Archeologists often conduct their work within the public’s eye to share their work and show how we learn about the past. Photo from James Monroe’s Highland, 2015.

In 2012, Highland welcomed a new Executive Director, Dr. Sara Bon-Harper, who made new discoveries about the site. Using a multidisciplinary approach, Dr. Bon-Harper identified the standing Guesthouse as a structure separate from the Monroe family home. It stood approximately 20 feet from the Monroe family house and thus remained standing after the catastrophic fire. This same work also discovered the previously unknown archaeological remains of the Monroe family home. 
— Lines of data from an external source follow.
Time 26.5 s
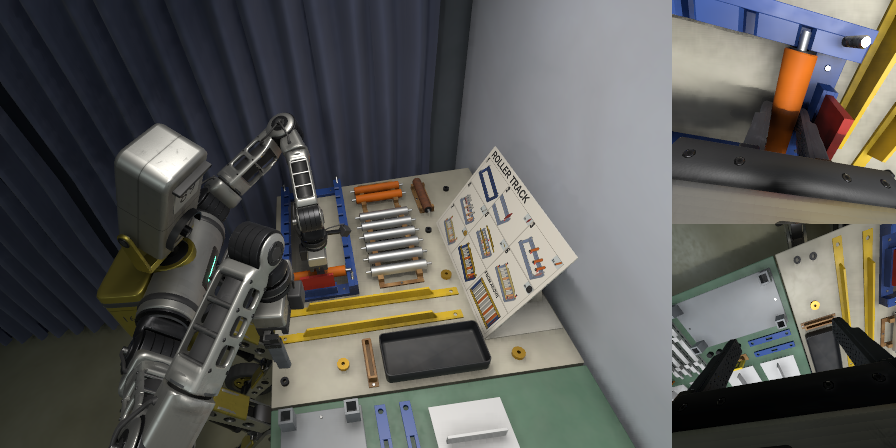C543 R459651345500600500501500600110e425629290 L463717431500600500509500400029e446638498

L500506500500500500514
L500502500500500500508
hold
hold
  • Archaeological excavation revealed that the Monroe family home was entirely destroyed by fire. There was no remnant wing left standing, as had been previously interpreted to visitors. 
  • Archival documents, including correspondence from James Monroe, indicated that two enslaved craftsmen, Peter Mallory and George Williams, had constructed a “new house” on the property in 1818.  
  • Architectural history revealed the Guesthouse was constructed in the early 19th century, almost two decades after the Monroe family house was completed in 1799. Examination of the Guesthouse’s eastern eaves also showed that it was not attached to another structure when constructed. 
  • Dendrochronology (tree-ring dating) provided the final pieces of the research puzzle. It confirmed when the wood used to build the structure was cut—proving that it was the “new house” that Peter Mallory and George Williams built in 1818.  

With these findings, Highland began a site-wide reinterpretation to educate visitors and correct inaccurate information about the site’s complexities. Highland, as a well-visited presidential site, had both an obligation and an opportunity to revise its physical narrative and highlight the site’s social histories—an important trend also happening at Highland’s regional and national sister sites. Historic sites and museums need to reorient their site perspectives after years of privileging white, male, elite versions of the past—the historical realities were much more complex. Much of this reorientation is being done in collaboration with descendant communities, grassroots organizations, and cultural institutions that are also focused on the historical roots of contemporary social, environmental, and racial injustice. (Look for more on Highland’s community engagement in my second blog installment for Clio and the Contemporary). 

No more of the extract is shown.